We can see that in the first model, there was a significant relationship between democracy and life expectancy - each step up on the democracy scale is associated with an increase of life expectancy of 0.394 years. But we also see, in model 2, that countries that are further away from the equator have higher life expectancy. And we know (even though it is not evident from the table) that countries further away from the equator are more democratic. So when we control for the distance to the equator, in model 3, the coefficient for democracy is more than halved, to 0.155, and it is no longer significiant (as there are no stars next to the coefficient, and the t-value is below 1.96).
But there are other things we would like to see in the table, for instance the R2-value, or adjusted R2. And we might be more interested in the standard error, rather than the t-value. Then we can add options to our command. You choose yourself what you want. Use help esttab
to see the complete list of options.
esttab m1 m2 m3, se r2 ar2
This table is easy to overlook and read. The only problem is that it is not easily transferred to a Word document. If you do, you have to set the font to Courier or something else where all the letters have equal size, or all numbers will end up in the wrong places.
But a better way is to export the table to a separate file that is adapted to Word, for instance. Then you can open the file and copy the table from there to your own report.
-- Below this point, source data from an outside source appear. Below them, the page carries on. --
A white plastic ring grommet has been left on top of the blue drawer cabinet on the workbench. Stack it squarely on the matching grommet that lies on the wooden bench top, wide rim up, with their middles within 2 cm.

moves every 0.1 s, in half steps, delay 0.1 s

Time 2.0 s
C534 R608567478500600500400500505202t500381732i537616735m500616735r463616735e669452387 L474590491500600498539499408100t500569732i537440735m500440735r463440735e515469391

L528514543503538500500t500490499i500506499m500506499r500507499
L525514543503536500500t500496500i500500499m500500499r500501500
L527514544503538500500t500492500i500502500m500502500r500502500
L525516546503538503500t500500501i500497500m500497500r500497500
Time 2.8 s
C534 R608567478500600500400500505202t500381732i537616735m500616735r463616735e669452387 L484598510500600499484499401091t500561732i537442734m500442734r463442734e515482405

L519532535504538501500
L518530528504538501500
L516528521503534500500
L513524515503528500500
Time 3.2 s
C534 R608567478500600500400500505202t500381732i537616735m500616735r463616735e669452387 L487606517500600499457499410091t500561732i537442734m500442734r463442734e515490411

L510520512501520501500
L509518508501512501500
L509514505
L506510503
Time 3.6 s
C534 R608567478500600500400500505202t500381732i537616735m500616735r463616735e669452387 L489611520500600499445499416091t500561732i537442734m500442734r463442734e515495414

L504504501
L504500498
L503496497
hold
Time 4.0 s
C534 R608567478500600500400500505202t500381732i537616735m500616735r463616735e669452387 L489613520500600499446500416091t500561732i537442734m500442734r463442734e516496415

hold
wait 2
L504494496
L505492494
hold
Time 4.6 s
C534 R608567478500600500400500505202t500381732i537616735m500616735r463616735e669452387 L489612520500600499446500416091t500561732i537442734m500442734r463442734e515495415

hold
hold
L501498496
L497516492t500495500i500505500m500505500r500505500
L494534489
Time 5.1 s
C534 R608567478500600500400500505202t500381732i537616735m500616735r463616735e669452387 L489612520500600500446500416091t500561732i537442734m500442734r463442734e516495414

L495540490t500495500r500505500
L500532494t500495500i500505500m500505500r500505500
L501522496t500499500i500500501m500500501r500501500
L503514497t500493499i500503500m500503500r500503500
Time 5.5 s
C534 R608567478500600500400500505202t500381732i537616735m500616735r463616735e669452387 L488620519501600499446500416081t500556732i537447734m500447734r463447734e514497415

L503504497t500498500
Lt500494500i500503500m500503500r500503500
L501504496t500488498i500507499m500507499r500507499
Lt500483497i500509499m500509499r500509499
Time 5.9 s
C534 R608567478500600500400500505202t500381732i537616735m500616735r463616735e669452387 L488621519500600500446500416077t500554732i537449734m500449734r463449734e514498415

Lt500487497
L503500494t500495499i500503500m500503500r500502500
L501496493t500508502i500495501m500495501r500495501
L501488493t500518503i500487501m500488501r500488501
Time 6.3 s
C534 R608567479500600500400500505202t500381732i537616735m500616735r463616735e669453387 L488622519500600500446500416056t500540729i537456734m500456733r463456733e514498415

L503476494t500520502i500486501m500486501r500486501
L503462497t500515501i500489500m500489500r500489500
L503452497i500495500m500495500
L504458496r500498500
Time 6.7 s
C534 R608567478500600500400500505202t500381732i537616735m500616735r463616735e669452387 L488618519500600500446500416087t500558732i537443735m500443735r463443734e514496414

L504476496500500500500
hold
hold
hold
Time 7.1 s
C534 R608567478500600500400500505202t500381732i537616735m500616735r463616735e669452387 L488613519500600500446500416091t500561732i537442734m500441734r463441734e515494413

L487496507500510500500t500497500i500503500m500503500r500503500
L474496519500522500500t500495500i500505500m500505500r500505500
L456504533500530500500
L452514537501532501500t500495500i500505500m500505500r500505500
To export the file we add using "filename.rtf"
in the code. The file will then be saved in the active folder. You pick the active folder by writing cd "Users/mycomputer/statisticalanalysis/"
for instance. I also add replace
as an option, which means that if there is already a file with this name, it will be replaced.
esttab m1 m2 m3 using "regressiontabell.rtf", se r2 ar2 replace
If you then open the file with Word it will look like this:
You can then of course make the table even more pedagogical by replacing the variable names to more explanatory labels, for instance "Democracy (-10 to +10)" or something similar. but thist able is still a big improvement compared to the raw output.
To do tables with esttab
thus requires three steps. First you do the analysis, then you save the results from it with estimates store
and then you present the results with esttab
.
Remember to always be clear and as pedagogical as possible. The person with the most to lose from the reader not understanding your results is you!